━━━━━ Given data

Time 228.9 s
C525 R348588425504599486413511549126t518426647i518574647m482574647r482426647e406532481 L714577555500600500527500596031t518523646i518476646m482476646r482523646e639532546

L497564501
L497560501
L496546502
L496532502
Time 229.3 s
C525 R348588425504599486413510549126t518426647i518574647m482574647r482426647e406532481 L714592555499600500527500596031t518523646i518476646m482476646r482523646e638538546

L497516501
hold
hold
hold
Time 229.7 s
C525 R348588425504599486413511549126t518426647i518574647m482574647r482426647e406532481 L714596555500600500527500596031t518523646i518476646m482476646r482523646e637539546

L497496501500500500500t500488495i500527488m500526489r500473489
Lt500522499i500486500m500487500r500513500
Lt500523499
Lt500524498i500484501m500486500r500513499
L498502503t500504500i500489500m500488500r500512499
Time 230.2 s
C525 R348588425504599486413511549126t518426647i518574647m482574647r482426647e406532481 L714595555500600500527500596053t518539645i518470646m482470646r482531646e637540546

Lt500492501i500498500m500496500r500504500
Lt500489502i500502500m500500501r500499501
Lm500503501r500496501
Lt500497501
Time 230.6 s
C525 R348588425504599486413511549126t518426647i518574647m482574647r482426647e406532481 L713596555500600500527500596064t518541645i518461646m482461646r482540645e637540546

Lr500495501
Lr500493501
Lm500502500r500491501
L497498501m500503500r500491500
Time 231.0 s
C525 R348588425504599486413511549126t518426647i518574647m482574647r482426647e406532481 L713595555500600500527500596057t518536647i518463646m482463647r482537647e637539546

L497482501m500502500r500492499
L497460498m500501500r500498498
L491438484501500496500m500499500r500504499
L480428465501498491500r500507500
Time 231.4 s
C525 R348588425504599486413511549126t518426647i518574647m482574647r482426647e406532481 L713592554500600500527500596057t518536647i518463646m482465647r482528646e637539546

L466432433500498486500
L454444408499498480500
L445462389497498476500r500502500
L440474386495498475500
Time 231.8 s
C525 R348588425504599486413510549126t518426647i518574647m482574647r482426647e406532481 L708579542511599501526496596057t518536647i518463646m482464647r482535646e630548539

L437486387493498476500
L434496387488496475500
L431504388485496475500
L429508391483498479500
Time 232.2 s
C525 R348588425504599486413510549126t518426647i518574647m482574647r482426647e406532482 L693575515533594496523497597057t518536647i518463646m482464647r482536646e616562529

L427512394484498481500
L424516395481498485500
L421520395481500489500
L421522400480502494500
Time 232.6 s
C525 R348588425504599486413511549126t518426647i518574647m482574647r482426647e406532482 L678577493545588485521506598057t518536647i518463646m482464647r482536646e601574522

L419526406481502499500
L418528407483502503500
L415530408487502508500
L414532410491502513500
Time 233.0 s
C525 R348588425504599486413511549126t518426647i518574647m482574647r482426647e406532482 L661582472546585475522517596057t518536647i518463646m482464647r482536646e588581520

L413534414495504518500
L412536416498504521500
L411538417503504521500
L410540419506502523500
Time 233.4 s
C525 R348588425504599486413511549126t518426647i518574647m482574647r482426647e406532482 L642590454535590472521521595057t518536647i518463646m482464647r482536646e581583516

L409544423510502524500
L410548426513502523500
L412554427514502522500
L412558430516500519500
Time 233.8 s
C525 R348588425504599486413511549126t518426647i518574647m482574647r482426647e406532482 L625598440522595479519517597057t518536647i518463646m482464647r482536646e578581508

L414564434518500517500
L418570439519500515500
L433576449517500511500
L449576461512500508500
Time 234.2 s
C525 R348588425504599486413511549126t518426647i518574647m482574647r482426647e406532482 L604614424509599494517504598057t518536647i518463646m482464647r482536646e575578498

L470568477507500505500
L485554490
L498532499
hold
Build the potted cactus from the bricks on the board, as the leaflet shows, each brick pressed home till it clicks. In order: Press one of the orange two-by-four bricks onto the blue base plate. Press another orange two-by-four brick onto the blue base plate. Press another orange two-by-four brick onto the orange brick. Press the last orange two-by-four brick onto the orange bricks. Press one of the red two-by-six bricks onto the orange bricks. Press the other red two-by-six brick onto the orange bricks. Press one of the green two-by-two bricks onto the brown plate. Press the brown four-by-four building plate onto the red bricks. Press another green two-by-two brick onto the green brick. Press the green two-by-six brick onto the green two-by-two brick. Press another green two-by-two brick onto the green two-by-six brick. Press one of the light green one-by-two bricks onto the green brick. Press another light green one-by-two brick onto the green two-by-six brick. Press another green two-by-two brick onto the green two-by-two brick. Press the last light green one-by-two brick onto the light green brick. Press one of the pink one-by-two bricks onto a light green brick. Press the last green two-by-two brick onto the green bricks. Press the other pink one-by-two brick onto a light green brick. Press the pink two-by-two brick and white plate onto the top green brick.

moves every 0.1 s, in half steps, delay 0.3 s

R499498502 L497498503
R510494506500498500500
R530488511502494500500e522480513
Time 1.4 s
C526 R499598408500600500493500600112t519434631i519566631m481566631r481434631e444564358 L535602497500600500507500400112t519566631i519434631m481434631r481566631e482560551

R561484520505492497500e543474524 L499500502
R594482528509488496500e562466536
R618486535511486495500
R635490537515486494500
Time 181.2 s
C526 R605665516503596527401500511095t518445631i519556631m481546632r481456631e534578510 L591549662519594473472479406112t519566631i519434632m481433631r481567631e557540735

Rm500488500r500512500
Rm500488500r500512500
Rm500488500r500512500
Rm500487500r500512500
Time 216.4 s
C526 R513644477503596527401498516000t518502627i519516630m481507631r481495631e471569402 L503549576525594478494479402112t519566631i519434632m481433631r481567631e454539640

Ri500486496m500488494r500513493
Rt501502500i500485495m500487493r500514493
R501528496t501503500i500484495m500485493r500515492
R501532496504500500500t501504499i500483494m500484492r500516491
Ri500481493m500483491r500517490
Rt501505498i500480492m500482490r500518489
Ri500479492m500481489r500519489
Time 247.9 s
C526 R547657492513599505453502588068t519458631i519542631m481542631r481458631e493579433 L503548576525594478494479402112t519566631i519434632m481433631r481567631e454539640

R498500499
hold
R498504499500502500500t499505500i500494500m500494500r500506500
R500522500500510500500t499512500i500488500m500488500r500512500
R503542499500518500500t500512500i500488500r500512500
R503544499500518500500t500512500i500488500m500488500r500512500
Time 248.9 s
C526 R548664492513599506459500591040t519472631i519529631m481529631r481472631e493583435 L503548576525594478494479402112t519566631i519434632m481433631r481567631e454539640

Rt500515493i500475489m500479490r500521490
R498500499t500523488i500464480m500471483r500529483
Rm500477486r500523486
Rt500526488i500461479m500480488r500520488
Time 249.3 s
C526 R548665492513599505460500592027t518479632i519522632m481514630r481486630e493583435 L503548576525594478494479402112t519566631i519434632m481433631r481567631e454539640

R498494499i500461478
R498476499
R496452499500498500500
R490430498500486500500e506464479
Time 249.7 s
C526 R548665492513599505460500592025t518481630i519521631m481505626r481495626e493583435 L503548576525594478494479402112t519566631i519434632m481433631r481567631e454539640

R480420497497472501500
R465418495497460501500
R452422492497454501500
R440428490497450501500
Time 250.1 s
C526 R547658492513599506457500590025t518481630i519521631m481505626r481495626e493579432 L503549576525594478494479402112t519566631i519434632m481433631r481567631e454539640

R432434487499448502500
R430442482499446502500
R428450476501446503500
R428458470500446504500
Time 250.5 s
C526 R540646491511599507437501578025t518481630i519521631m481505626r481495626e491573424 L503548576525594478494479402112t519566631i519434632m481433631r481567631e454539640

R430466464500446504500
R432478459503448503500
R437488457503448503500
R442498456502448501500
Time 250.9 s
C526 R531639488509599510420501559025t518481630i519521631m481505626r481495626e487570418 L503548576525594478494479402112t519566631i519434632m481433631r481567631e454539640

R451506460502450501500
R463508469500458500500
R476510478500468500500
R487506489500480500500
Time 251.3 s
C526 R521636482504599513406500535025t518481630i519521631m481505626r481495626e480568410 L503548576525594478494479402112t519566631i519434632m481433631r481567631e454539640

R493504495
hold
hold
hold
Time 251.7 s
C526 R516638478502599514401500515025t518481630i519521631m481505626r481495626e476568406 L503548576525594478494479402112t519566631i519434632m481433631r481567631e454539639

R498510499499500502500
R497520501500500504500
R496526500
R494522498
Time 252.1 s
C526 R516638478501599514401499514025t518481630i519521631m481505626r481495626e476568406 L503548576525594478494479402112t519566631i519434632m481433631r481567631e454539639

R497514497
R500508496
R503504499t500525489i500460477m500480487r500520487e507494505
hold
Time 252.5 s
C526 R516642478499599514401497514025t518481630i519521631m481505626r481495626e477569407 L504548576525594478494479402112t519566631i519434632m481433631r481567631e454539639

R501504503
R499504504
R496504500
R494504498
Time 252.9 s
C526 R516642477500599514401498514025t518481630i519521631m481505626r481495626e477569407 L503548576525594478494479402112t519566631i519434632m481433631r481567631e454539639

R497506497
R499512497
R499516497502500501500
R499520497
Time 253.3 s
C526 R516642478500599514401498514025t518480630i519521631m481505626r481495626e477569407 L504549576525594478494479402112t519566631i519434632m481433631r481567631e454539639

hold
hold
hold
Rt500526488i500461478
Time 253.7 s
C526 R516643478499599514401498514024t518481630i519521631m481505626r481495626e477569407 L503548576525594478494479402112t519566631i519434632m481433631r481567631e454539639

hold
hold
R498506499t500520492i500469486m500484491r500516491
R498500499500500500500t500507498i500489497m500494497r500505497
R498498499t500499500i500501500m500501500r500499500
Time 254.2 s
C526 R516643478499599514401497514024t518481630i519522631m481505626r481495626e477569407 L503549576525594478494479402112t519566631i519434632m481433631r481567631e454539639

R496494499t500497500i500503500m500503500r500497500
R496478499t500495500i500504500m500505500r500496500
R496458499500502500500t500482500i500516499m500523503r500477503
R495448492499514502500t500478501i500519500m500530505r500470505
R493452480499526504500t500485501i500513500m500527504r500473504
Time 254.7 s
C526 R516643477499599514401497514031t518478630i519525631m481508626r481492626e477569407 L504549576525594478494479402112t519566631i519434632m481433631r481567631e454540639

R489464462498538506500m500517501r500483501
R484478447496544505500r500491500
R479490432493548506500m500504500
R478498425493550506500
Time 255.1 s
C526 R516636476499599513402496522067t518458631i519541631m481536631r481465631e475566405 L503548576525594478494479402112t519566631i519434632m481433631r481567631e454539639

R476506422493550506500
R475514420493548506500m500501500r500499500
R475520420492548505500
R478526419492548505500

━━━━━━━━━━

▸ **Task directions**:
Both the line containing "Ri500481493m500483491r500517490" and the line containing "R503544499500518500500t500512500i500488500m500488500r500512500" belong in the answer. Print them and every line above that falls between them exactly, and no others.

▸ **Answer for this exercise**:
Ri500481493m500483491r500517490
Rt501505498i500480492m500482490r500518489
Ri500479492m500481489r500519489
Time 247.9 s
C526 R547657492513599505453502588068t519458631i519542631m481542631r481458631e493579433 L503548576525594478494479402112t519566631i519434632m481433631r481567631e454539640

R498500499
hold
R498504499500502500500t499505500i500494500m500494500r500506500
R500522500500510500500t499512500i500488500m500488500r500512500
R503542499500518500500t500512500i500488500r500512500
R503544499500518500500t500512500i500488500m500488500r500512500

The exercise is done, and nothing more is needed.